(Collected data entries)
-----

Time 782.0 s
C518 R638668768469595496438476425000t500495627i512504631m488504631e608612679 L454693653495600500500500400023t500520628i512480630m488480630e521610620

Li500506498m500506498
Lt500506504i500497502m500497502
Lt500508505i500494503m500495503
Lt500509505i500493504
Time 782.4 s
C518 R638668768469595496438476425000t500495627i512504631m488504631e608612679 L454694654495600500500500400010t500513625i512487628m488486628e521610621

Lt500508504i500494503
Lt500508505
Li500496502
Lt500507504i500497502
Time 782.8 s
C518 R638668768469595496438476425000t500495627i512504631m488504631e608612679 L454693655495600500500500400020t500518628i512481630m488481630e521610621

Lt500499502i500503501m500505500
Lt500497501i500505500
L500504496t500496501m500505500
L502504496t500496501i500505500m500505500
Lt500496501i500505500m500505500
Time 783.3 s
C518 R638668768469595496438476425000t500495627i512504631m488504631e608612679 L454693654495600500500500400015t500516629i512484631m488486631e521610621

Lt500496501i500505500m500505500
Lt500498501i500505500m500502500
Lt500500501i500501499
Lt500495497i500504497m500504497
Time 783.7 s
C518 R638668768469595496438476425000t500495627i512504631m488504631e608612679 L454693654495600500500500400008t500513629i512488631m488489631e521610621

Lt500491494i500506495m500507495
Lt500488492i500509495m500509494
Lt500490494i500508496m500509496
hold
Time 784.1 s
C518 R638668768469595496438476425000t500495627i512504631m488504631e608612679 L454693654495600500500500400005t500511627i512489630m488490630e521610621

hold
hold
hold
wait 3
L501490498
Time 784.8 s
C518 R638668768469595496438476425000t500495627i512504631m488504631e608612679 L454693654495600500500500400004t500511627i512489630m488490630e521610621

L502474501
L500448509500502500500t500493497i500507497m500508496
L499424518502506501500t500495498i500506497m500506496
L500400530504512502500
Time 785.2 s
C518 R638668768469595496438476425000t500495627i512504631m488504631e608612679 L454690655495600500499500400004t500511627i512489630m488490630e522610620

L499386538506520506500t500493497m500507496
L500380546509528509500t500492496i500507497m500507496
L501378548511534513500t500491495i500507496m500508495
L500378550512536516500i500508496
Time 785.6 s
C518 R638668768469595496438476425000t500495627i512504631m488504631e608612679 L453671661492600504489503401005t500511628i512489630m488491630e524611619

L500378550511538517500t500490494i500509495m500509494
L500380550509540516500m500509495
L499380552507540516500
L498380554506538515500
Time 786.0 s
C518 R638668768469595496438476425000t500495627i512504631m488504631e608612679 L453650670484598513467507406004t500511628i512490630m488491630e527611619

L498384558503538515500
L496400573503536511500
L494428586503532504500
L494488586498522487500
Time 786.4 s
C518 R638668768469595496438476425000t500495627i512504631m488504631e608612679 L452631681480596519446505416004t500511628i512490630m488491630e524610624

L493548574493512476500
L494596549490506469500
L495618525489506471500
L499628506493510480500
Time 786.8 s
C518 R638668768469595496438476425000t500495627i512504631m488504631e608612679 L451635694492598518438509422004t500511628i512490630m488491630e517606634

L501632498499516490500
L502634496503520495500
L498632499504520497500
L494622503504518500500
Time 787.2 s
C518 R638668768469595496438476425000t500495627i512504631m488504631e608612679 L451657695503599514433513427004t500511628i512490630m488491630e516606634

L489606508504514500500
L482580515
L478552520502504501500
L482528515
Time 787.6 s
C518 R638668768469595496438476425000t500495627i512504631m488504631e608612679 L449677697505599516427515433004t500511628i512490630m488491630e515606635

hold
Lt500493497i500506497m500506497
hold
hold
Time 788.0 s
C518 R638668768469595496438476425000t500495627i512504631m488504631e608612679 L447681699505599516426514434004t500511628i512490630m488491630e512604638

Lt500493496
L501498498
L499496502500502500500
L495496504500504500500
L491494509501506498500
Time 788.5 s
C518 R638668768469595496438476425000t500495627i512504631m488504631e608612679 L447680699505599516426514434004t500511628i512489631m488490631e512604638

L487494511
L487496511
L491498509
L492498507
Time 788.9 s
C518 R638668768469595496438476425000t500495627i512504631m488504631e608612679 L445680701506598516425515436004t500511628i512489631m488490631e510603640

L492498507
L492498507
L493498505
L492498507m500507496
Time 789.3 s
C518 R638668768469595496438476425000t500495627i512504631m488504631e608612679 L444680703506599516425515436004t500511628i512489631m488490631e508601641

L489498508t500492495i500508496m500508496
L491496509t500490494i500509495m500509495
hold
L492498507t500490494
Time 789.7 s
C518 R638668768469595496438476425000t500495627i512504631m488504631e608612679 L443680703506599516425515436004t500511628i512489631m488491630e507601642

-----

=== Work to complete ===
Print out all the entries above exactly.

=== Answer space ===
Time 782.0 s
C518 R638668768469595496438476425000t500495627i512504631m488504631e608612679 L454693653495600500500500400023t500520628i512480630m488480630e521610620

Li500506498m500506498
Lt500506504i500497502m500497502
Lt500508505i500494503m500495503
Lt500509505i500493504
Time 782.4 s
C518 R638668768469595496438476425000t500495627i512504631m488504631e608612679 L454694654495600500500500400010t500513625i512487628m488486628e521610621

Lt500508504i500494503
Lt500508505
Li500496502
Lt500507504i500497502
Time 782.8 s
C518 R638668768469595496438476425000t500495627i512504631m488504631e608612679 L454693655495600500500500400020t500518628i512481630m488481630e521610621

Lt500499502i500503501m500505500
Lt500497501i500505500
L500504496t500496501m500505500
L502504496t500496501i500505500m500505500
Lt500496501i500505500m500505500
Time 783.3 s
C518 R638668768469595496438476425000t500495627i512504631m488504631e608612679 L454693654495600500500500400015t500516629i512484631m488486631e521610621

Lt500496501i500505500m500505500
Lt500498501i500505500m500502500
Lt500500501i500501499
Lt500495497i500504497m500504497
Time 783.7 s
C518 R638668768469595496438476425000t500495627i512504631m488504631e608612679 L454693654495600500500500400008t500513629i512488631m488489631e521610621

Lt500491494i500506495m500507495
Lt500488492i500509495m500509494
Lt500490494i500508496m500509496
hold
Time 784.1 s
C518 R638668768469595496438476425000t500495627i512504631m488504631e608612679 L454693654495600500500500400005t500511627i512489630m488490630e521610621

hold
hold
hold
wait 3
L501490498
Time 784.8 s
C518 R638668768469595496438476425000t500495627i512504631m488504631e608612679 L454693654495600500500500400004t500511627i512489630m488490630e521610621

L502474501
L500448509500502500500t500493497i500507497m500508496
L499424518502506501500t500495498i500506497m500506496
L500400530504512502500
Time 785.2 s
C518 R638668768469595496438476425000t500495627i512504631m488504631e608612679 L454690655495600500499500400004t500511627i512489630m488490630e522610620

L499386538506520506500t500493497m500507496
L500380546509528509500t500492496i500507497m500507496
L501378548511534513500t500491495i500507496m500508495
L500378550512536516500i500508496
Time 785.6 s
C518 R638668768469595496438476425000t500495627i512504631m488504631e608612679 L453671661492600504489503401005t500511628i512489630m488491630e524611619

L500378550511538517500t500490494i500509495m500509494
L500380550509540516500m500509495
L499380552507540516500
L498380554506538515500
Time 786.0 s
C518 R638668768469595496438476425000t500495627i512504631m488504631e608612679 L453650670484598513467507406004t500511628i512490630m488491630e527611619

L498384558503538515500
L496400573503536511500
L494428586503532504500
L494488586498522487500
Time 786.4 s
C518 R638668768469595496438476425000t500495627i512504631m488504631e608612679 L452631681480596519446505416004t500511628i512490630m488491630e524610624

L493548574493512476500
L494596549490506469500
L495618525489506471500
L499628506493510480500
Time 786.8 s
C518 R638668768469595496438476425000t500495627i512504631m488504631e608612679 L451635694492598518438509422004t500511628i512490630m488491630e517606634

L501632498499516490500
L502634496503520495500
L498632499504520497500
L494622503504518500500
Time 787.2 s
C518 R638668768469595496438476425000t500495627i512504631m488504631e608612679 L451657695503599514433513427004t500511628i512490630m488491630e516606634

L489606508504514500500
L482580515
L478552520502504501500
L482528515
Time 787.6 s
C518 R638668768469595496438476425000t500495627i512504631m488504631e608612679 L449677697505599516427515433004t500511628i512490630m488491630e515606635

hold
Lt500493497i500506497m500506497
hold
hold
Time 788.0 s
C518 R638668768469595496438476425000t500495627i512504631m488504631e608612679 L447681699505599516426514434004t500511628i512490630m488491630e512604638

Lt500493496
L501498498
L499496502500502500500
L495496504500504500500
L491494509501506498500
Time 788.5 s
C518 R638668768469595496438476425000t500495627i512504631m488504631e608612679 L447680699505599516426514434004t500511628i512489631m488490631e512604638

L487494511
L487496511
L491498509
L492498507
Time 788.9 s
C518 R638668768469595496438476425000t500495627i512504631m488504631e608612679 L445680701506598516425515436004t500511628i512489631m488490631e510603640

L492498507
L492498507
L493498505
L492498507m500507496
Time 789.3 s
C518 R638668768469595496438476425000t500495627i512504631m488504631e608612679 L444680703506599516425515436004t500511628i512489631m488490631e508601641

L489498508t500492495i500508496m500508496
L491496509t500490494i500509495m500509495
hold
L492498507t500490494
Time 789.7 s
C518 R638668768469595496438476425000t500495627i512504631m488504631e608612679 L443680703506599516425515436004t500511628i512489631m488491630e507601642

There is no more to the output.